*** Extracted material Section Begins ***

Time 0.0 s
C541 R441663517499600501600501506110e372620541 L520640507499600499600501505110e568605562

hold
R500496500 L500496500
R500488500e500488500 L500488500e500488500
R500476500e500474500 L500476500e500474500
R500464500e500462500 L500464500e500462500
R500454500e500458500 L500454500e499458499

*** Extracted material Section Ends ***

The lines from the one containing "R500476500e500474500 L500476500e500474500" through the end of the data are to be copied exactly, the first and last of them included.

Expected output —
R500476500e500474500 L500476500e500474500
R500464500e500462500 L500464500e500462500
R500454500e500458500 L500454500e499458499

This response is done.